Well... my wife wanted to talk today about our relationship and what we are going to do. It is said here NOT to bring up any talks about the relationship. I spent lots of time today answering questions, accepting blame, acknowledging past failures and expressing my sincere remorse for hurting her.

I also (on the advice of my coach) tried to appeal to her heart. Letting her see that I support her, love her and want her to be happy. He told me not to withdraw. He told me to listen for her hopes and dreams. To look to building connectedness. I listened to her. Today I actually heard her communicate in a way she never has before. She revealed her insecurities. She has NEVER done that before.

She has told me that she doubts absolutely everything. Why did we get married? What was our marriage built on? Was there anything good in our relationship? Was it dis-functional from the start? Did I marry her to fill a need? Did she marry me to fill a need? She told me that she always felt safe and loved with me and that in any previous relationship that she was in, she feels that she always ended it first to avoid being hurt by the other individual.

I had hurt her greatly this past summer when I turned on her and verbally attacked her for her friendship with a guy I suspected was pursuing her. In doing so, I communicated to her that I didn't trust her and I was also critical of her. The damage I did was immense.

She doubts my love for her. She doubts us as a couple. She doubts the ability for us to have a happy future together. She isn't sure of anything. She told me today that she really feels that we would both be better off if we got a divorce and rebuilt our lives separately. She's scared and confused.

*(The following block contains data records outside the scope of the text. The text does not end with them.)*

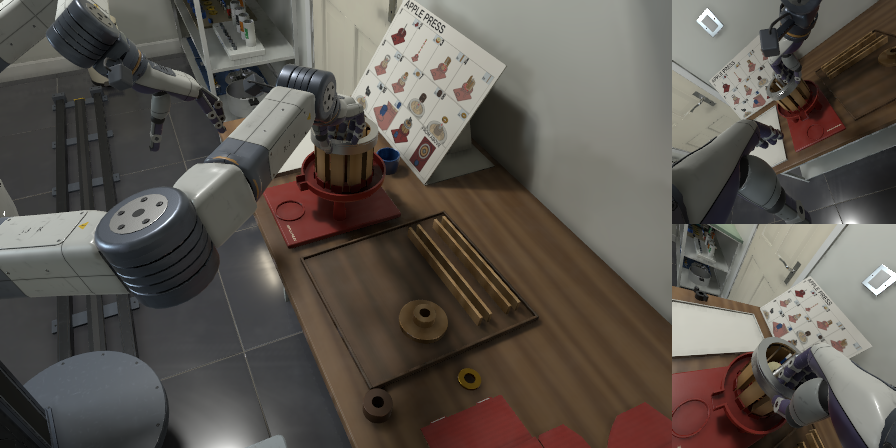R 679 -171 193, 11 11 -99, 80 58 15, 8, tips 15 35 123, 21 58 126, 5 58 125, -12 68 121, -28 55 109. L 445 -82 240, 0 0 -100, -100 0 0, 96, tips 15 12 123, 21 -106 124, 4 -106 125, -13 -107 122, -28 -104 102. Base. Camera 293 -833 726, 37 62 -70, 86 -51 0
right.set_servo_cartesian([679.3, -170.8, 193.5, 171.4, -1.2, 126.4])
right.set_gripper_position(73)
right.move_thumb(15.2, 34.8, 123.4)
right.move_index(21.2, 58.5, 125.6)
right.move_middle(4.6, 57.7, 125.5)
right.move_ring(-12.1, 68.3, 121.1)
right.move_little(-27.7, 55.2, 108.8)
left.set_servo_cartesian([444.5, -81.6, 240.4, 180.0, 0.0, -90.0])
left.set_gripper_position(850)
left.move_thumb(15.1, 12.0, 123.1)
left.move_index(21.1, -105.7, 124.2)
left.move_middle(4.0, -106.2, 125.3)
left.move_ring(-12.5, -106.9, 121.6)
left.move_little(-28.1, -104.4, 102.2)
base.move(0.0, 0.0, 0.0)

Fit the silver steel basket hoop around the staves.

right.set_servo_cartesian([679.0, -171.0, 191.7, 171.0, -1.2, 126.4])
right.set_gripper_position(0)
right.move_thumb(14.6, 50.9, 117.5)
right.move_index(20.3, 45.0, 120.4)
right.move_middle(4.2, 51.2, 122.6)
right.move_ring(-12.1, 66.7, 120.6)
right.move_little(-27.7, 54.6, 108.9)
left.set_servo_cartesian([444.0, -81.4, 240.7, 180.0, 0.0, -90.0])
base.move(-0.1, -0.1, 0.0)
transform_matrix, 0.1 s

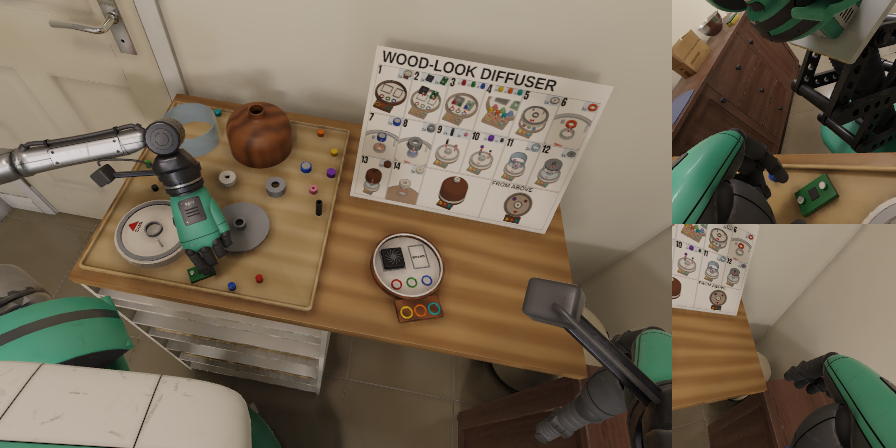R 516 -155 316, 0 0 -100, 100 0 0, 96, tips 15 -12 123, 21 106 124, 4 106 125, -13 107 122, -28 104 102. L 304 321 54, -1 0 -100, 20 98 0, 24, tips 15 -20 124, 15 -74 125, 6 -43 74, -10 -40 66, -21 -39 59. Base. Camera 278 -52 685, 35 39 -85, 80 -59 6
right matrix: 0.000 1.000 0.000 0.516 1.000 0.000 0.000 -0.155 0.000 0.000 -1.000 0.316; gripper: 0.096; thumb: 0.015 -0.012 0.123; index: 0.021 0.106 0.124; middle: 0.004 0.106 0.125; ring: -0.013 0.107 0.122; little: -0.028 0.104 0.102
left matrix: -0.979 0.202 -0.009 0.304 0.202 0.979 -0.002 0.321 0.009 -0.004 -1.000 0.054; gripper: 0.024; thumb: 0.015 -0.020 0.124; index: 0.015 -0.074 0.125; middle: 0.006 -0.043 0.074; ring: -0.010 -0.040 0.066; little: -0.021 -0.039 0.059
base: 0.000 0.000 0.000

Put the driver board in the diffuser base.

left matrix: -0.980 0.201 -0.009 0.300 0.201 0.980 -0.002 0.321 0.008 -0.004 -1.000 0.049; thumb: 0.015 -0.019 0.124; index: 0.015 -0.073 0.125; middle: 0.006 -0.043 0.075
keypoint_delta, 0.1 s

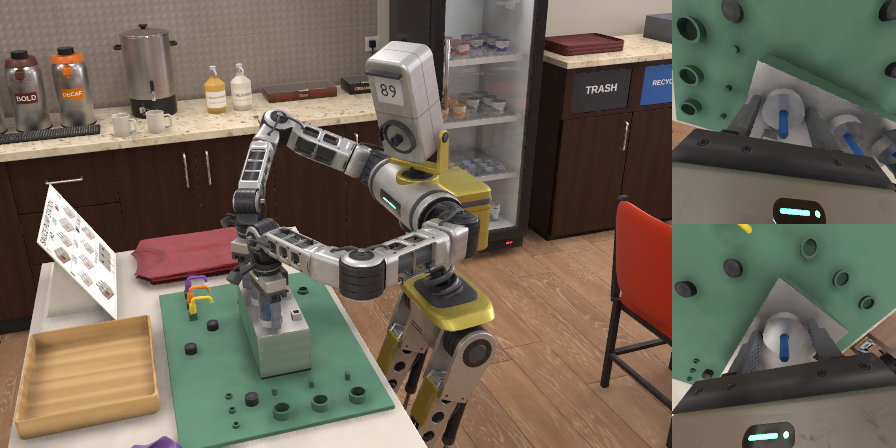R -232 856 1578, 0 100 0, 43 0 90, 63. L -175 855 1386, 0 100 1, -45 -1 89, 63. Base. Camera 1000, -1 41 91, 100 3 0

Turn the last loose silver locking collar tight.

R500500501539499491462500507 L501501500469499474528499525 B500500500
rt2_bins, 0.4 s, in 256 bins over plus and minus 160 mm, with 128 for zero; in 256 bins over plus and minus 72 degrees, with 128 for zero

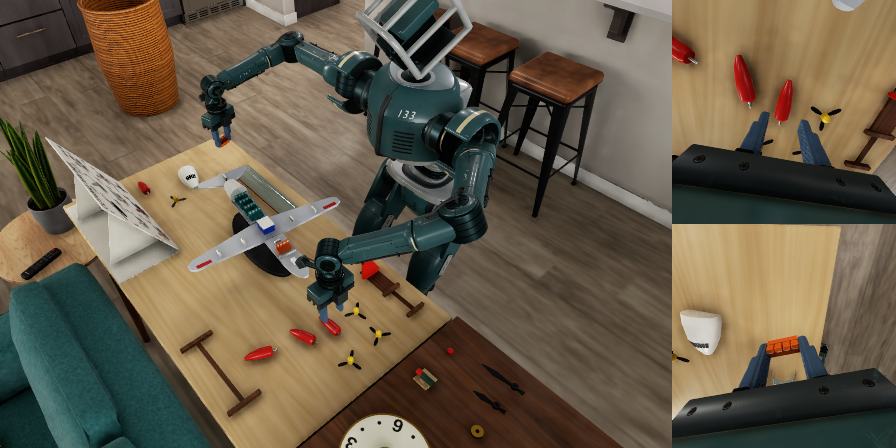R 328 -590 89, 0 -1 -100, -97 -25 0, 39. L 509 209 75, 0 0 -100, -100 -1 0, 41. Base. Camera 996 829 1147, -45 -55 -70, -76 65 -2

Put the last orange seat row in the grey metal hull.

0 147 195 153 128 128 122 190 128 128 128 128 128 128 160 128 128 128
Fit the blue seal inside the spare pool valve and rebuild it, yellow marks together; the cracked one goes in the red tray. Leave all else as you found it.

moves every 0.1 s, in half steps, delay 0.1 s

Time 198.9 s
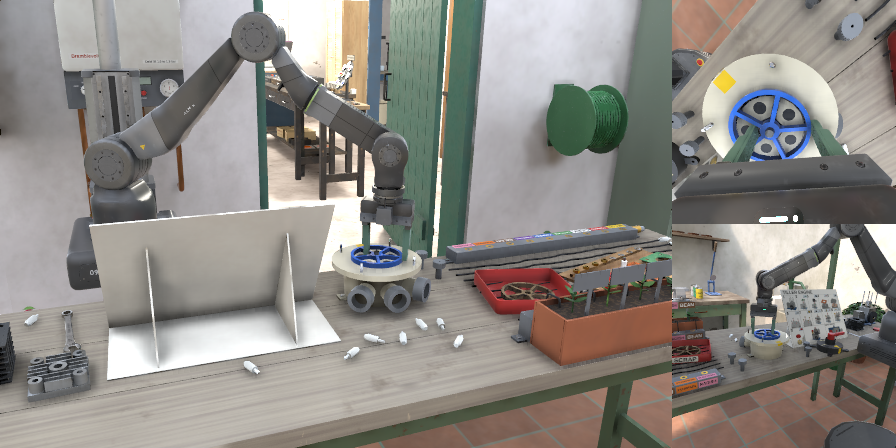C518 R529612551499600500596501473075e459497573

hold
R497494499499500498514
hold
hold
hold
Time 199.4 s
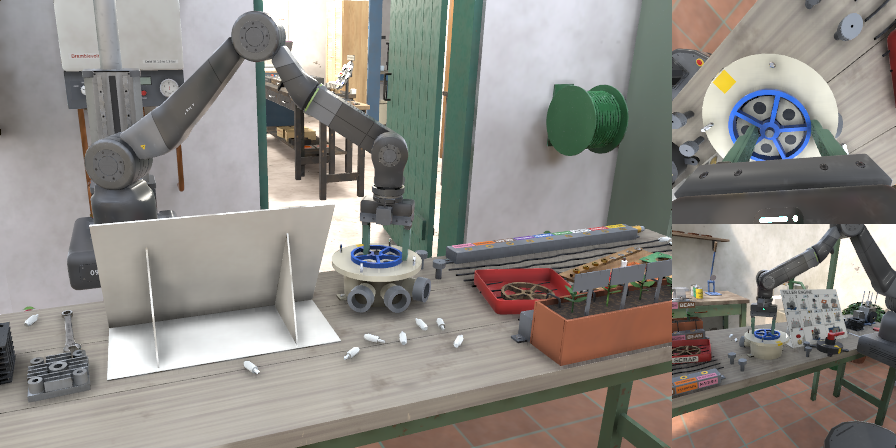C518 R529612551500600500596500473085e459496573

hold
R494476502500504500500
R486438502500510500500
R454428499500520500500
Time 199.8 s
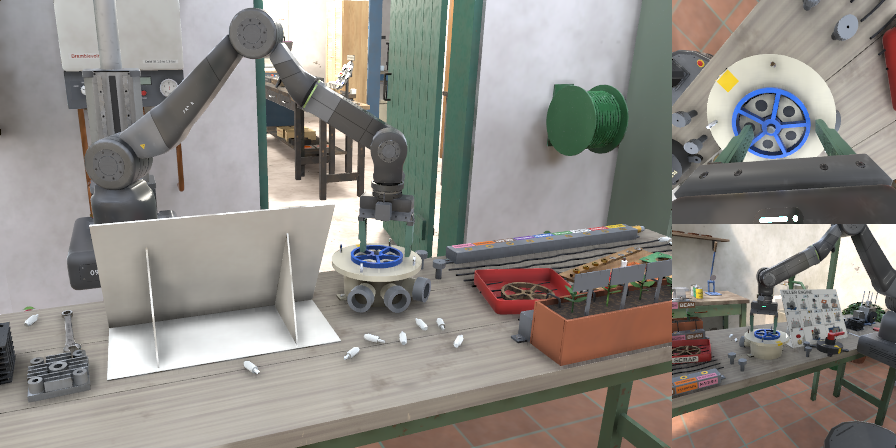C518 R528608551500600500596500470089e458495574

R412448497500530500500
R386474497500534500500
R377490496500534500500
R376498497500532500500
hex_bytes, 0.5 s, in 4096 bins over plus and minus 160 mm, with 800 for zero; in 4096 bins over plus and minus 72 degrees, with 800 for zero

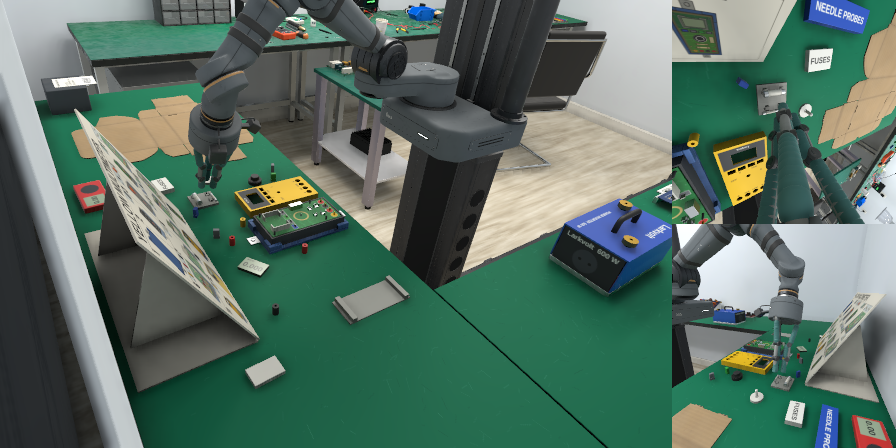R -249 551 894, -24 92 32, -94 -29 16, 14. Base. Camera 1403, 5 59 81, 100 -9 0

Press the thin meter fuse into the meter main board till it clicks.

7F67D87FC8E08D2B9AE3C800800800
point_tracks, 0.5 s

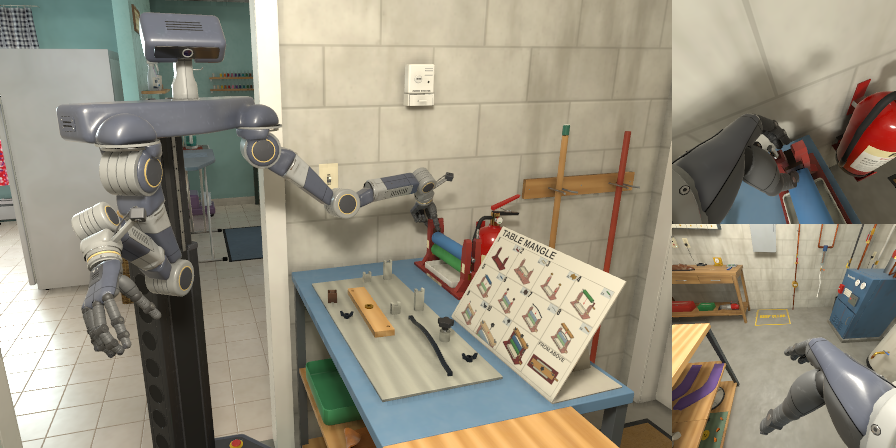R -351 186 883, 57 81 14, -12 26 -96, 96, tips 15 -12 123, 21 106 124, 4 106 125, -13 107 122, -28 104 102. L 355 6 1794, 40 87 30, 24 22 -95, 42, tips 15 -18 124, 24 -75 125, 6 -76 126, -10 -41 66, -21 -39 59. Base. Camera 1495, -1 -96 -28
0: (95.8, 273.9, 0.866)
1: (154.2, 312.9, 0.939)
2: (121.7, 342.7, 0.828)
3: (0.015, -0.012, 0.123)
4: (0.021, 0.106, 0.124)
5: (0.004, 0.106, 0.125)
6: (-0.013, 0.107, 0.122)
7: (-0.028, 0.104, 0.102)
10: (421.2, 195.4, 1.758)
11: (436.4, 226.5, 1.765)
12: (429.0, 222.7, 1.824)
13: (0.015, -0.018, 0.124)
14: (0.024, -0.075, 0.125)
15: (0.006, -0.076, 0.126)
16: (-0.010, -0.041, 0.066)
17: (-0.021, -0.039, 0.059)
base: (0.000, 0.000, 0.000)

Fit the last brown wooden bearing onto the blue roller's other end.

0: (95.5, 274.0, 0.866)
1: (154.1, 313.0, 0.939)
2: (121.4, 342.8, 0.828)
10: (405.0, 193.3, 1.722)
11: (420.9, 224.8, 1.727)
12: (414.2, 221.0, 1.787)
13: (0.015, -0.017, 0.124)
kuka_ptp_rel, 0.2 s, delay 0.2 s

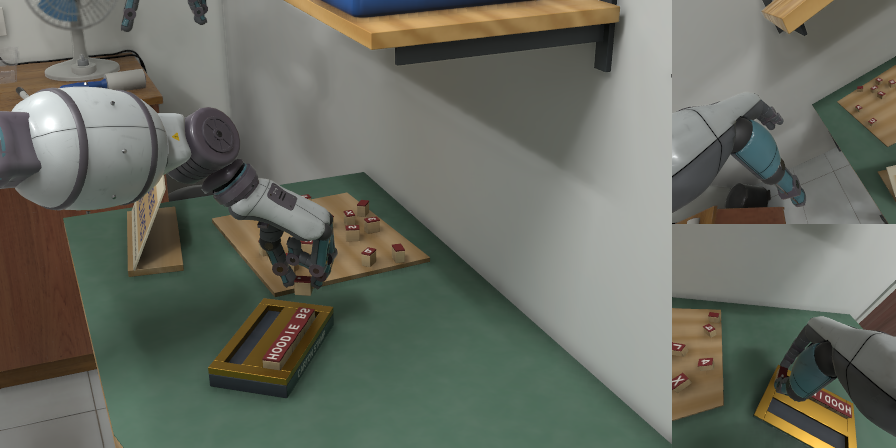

I don't know if it was a poor decision, but I expressed what I felt were good things about our relationship. I didn't try to convince her or sell anything to her, but I did acknowledge her fear of more of the same and expressed that I felt I was the same person, but with a different (new) outlook on life.

If this isn't the bomb drop, it's EXTREMELY close to one. It's not been a very good day. I really don't know what to do now. Just trying to calm myself down.